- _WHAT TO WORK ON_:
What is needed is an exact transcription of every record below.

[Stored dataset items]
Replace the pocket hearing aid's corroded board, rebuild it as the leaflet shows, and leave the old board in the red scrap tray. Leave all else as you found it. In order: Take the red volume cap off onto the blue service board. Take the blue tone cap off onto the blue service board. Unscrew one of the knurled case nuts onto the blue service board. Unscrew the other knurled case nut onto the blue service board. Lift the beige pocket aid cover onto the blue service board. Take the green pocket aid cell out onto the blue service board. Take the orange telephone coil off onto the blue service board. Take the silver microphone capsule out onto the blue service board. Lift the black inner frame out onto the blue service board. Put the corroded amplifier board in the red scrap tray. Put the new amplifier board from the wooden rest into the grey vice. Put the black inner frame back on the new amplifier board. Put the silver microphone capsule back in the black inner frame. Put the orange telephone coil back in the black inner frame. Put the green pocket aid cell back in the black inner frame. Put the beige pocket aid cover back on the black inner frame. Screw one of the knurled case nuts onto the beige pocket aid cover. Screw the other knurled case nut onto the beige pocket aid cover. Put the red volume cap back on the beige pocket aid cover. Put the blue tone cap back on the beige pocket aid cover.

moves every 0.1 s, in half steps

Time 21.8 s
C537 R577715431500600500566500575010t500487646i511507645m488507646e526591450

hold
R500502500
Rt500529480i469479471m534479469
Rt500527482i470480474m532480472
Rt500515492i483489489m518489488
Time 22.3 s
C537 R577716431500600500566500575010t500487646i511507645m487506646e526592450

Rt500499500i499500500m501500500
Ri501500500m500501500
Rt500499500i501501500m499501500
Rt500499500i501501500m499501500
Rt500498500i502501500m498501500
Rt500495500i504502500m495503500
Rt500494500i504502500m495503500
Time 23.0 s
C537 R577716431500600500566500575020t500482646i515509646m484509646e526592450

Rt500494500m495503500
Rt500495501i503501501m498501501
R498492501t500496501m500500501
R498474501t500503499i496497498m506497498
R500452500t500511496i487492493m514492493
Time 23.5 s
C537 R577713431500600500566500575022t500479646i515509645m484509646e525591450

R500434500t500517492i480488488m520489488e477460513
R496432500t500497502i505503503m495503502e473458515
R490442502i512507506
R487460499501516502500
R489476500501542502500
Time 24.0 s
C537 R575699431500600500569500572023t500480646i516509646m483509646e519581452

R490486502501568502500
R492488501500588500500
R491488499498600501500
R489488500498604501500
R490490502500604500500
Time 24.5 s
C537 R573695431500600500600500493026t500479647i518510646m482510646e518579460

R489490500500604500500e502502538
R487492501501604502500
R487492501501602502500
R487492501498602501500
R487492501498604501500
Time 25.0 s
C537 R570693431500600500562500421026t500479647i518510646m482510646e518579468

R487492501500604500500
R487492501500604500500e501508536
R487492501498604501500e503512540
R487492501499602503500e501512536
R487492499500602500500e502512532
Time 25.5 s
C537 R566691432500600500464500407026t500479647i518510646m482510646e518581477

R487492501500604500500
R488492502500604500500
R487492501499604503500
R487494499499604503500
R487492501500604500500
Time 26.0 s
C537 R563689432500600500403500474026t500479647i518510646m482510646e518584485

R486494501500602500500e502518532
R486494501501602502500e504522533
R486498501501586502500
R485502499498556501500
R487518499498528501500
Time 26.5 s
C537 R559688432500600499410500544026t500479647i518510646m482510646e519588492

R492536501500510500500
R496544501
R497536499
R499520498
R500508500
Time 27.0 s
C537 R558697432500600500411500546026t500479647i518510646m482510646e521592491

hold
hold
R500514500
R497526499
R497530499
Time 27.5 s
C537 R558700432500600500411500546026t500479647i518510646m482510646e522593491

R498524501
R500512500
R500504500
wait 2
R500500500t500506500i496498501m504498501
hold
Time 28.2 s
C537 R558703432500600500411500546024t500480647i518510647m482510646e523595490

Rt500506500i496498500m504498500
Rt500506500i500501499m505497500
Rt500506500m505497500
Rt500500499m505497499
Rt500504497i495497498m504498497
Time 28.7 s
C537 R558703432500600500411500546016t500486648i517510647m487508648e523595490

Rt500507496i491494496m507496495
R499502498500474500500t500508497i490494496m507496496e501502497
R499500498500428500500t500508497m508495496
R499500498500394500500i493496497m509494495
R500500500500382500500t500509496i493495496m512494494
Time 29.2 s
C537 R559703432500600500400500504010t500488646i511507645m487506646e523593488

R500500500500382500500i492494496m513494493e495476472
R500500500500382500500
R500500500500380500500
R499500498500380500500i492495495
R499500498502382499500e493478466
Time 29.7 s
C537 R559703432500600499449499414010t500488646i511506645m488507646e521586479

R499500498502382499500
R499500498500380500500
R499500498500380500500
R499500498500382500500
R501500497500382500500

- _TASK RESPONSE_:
Replace the pocket hearing aid's corroded board, rebuild it as the leaflet shows, and leave the old board in the red scrap tray. Leave all else as you found it. In order: Take the red volume cap off onto the blue service board. Take the blue tone cap off onto the blue service board. Unscrew one of the knurled case nuts onto the blue service board. Unscrew the other knurled case nut onto the blue service board. Lift the beige pocket aid cover onto the blue service board. Take the green pocket aid cell out onto the blue service board. Take the orange telephone coil off onto the blue service board. Take the silver microphone capsule out onto the blue service board. Lift the black inner frame out onto the blue service board. Put the corroded amplifier board in the red scrap tray. Put the new amplifier board from the wooden rest into the grey vice. Put the black inner frame back on the new amplifier board. Put the silver microphone capsule back in the black inner frame. Put the orange telephone coil back in the black inner frame. Put the green pocket aid cell back in the black inner frame. Put the beige pocket aid cover back on the black inner frame. Screw one of the knurled case nuts onto the beige pocket aid cover. Screw the other knurled case nut onto the beige pocket aid cover. Put the red volume cap back on the beige pocket aid cover. Put the blue tone cap back on the beige pocket aid cover.

moves every 0.1 s, in half steps

Time 21.8 s
C537 R577715431500600500566500575010t500487646i511507645m488507646e526591450

hold
R500502500
Rt500529480i469479471m534479469
Rt500527482i470480474m532480472
Rt500515492i483489489m518489488
Time 22.3 s
C537 R577716431500600500566500575010t500487646i511507645m487506646e526592450

Rt500499500i499500500m501500500
Ri501500500m500501500
Rt500499500i501501500m499501500
Rt500499500i501501500m499501500
Rt500498500i502501500m498501500
Rt500495500i504502500m495503500
Rt500494500i504502500m495503500
Time 23.0 s
C537 R577716431500600500566500575020t500482646i515509646m484509646e526592450

Rt500494500m495503500
Rt500495501i503501501m498501501
R498492501t500496501m500500501
R498474501t500503499i496497498m506497498
R500452500t500511496i487492493m514492493
Time 23.5 s
C537 R577713431500600500566500575022t500479646i515509645m484509646e525591450

R500434500t500517492i480488488m520489488e477460513
R496432500t500497502i505503503m495503502e473458515
R490442502i512507506
R487460499501516502500
R489476500501542502500
Time 24.0 s
C537 R575699431500600500569500572023t500480646i516509646m483509646e519581452

R490486502501568502500
R492488501500588500500
R491488499498600501500
R489488500498604501500
R490490502500604500500
Time 24.5 s
C537 R573695431500600500600500493026t500479647i518510646m482510646e518579460

R489490500500604500500e502502538
R487492501501604502500
R487492501501602502500
R487492501498602501500
R487492501498604501500
Time 25.0 s
C537 R570693431500600500562500421026t500479647i518510646m482510646e518579468

R487492501500604500500
R487492501500604500500e501508536
R487492501498604501500e503512540
R487492501499602503500e501512536
R487492499500602500500e502512532
Time 25.5 s
C537 R566691432500600500464500407026t500479647i518510646m482510646e518581477

R487492501500604500500
R488492502500604500500
R487492501499604503500
R487494499499604503500
R487492501500604500500
Time 26.0 s
C537 R563689432500600500403500474026t500479647i518510646m482510646e518584485

R486494501500602500500e502518532
R486494501501602502500e504522533
R486498501501586502500
R485502499498556501500
R487518499498528501500
Time 26.5 s
C537 R559688432500600499410500544026t500479647i518510646m482510646e519588492

R492536501500510500500
R496544501
R497536499
R499520498
R500508500
Time 27.0 s
C537 R558697432500600500411500546026t500479647i518510646m482510646e521592491

hold
hold
R500514500
R497526499
R497530499
Time 27.5 s
C537 R558700432500600500411500546026t500479647i518510646m482510646e522593491

R498524501
R500512500
R500504500
wait 2
R500500500t500506500i496498501m504498501
hold
Time 28.2 s
C537 R558703432500600500411500546024t500480647i518510647m482510646e523595490

Rt500506500i496498500m504498500
Rt500506500i500501499m505497500
Rt500506500m505497500
Rt500500499m505497499
Rt500504497i495497498m504498497
Time 28.7 s
C537 R558703432500600500411500546016t500486648i517510647m487508648e523595490

Rt500507496i491494496m507496495
R499502498500474500500t500508497i490494496m507496496e501502497
R499500498500428500500t500508497m508495496
R499500498500394500500i493496497m509494495
R500500500500382500500t500509496i493495496m512494494
Time 29.2 s
C537 R559703432500600500400500504010t500488646i511507645m487506646e523593488

R500500500500382500500i492494496m513494493e495476472
R500500500500382500500
R500500500500380500500
R499500498500380500500i492495495
R499500498502382499500e493478466
Time 29.7 s
C537 R559703432500600499449499414010t500488646i511506645m488507646e521586479

R499500498502382499500
R499500498500380500500
R499500498500380500500
R499500498500382500500
R501500497500382500500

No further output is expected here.